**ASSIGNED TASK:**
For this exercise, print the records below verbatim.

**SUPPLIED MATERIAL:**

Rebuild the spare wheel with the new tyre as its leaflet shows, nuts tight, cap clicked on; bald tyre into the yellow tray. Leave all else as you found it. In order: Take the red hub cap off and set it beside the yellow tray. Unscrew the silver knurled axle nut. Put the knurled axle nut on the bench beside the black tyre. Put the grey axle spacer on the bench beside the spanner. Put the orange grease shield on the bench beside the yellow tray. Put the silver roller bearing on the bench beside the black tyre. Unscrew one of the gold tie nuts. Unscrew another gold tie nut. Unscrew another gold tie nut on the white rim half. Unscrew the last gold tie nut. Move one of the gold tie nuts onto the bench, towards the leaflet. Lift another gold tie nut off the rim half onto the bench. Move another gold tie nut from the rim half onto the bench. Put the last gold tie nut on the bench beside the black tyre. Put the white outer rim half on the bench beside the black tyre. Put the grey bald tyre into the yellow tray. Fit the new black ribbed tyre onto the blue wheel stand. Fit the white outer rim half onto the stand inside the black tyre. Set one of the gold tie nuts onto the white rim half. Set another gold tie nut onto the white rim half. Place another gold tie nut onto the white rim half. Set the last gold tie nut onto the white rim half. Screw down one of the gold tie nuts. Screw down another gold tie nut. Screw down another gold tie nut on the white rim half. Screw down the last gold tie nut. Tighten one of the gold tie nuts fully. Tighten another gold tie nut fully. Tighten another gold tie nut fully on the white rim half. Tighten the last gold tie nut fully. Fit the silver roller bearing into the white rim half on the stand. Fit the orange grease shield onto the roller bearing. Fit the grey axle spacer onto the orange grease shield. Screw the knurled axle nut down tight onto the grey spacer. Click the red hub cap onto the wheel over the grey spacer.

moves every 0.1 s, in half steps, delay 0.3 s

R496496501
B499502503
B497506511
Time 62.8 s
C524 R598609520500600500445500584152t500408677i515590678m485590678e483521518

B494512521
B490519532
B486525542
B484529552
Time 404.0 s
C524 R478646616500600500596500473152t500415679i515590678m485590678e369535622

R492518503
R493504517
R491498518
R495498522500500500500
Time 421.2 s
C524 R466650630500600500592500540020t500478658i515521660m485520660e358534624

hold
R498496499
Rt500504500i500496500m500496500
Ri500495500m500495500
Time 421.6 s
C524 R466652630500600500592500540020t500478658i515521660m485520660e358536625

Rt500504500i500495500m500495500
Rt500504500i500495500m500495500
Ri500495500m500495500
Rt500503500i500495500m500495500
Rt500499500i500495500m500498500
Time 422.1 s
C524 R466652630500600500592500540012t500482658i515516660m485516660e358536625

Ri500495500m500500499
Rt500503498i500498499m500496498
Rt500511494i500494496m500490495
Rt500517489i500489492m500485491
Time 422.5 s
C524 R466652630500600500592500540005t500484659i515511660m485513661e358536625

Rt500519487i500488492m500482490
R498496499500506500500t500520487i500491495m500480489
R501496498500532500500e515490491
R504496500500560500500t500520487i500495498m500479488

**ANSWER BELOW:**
Rebuild the spare wheel with the new tyre as its leaflet shows, nuts tight, cap clicked on; bald tyre into the yellow tray. Leave all else as you found it. In order: Take the red hub cap off and set it beside the yellow tray. Unscrew the silver knurled axle nut. Put the knurled axle nut on the bench beside the black tyre. Put the grey axle spacer on the bench beside the spanner. Put the orange grease shield on the bench beside the yellow tray. Put the silver roller bearing on the bench beside the black tyre. Unscrew one of the gold tie nuts. Unscrew another gold tie nut. Unscrew another gold tie nut on the white rim half. Unscrew the last gold tie nut. Move one of the gold tie nuts onto the bench, towards the leaflet. Lift another gold tie nut off the rim half onto the bench. Move another gold tie nut from the rim half onto the bench. Put the last gold tie nut on the bench beside the black tyre. Put the white outer rim half on the bench beside the black tyre. Put the grey bald tyre into the yellow tray. Fit the new black ribbed tyre onto the blue wheel stand. Fit the white outer rim half onto the stand inside the black tyre. Set one of the gold tie nuts onto the white rim half. Set another gold tie nut onto the white rim half. Place another gold tie nut onto the white rim half. Set the last gold tie nut onto the white rim half. Screw down one of the gold tie nuts. Screw down another gold tie nut. Screw down another gold tie nut on the white rim half. Screw down the last gold tie nut. Tighten one of the gold tie nuts fully. Tighten another gold tie nut fully. Tighten another gold tie nut fully on the white rim half. Tighten the last gold tie nut fully. Fit the silver roller bearing into the white rim half on the stand. Fit the orange grease shield onto the roller bearing. Fit the grey axle spacer onto the orange grease shield. Screw the knurled axle nut down tight onto the grey spacer. Click the red hub cap onto the wheel over the grey spacer.

moves every 0.1 s, in half steps, delay 0.3 s

R496496501
B499502503
B497506511
Time 62.8 s
C524 R598609520500600500445500584152t500408677i515590678m485590678e483521518

B494512521
B490519532
B486525542
B484529552
Time 404.0 s
C524 R478646616500600500596500473152t500415679i515590678m485590678e369535622

R492518503
R493504517
R491498518
R495498522500500500500
Time 421.2 s
C524 R466650630500600500592500540020t500478658i515521660m485520660e358534624

hold
R498496499
Rt500504500i500496500m500496500
Ri500495500m500495500
Time 421.6 s
C524 R466652630500600500592500540020t500478658i515521660m485520660e358536625

Rt500504500i500495500m500495500
Rt500504500i500495500m500495500
Ri500495500m500495500
Rt500503500i500495500m500495500
Rt500499500i500495500m500498500
Time 422.1 s
C524 R466652630500600500592500540012t500482658i515516660m485516660e358536625

Ri500495500m500500499
Rt500503498i500498499m500496498
Rt500511494i500494496m500490495
Rt500517489i500489492m500485491
Time 422.5 s
C524 R466652630500600500592500540005t500484659i515511660m485513661e358536625

Rt500519487i500488492m500482490
R498496499500506500500t500520487i500491495m500480489
R501496498500532500500e515490491
R504496500500560500500t500520487i500495498m500479488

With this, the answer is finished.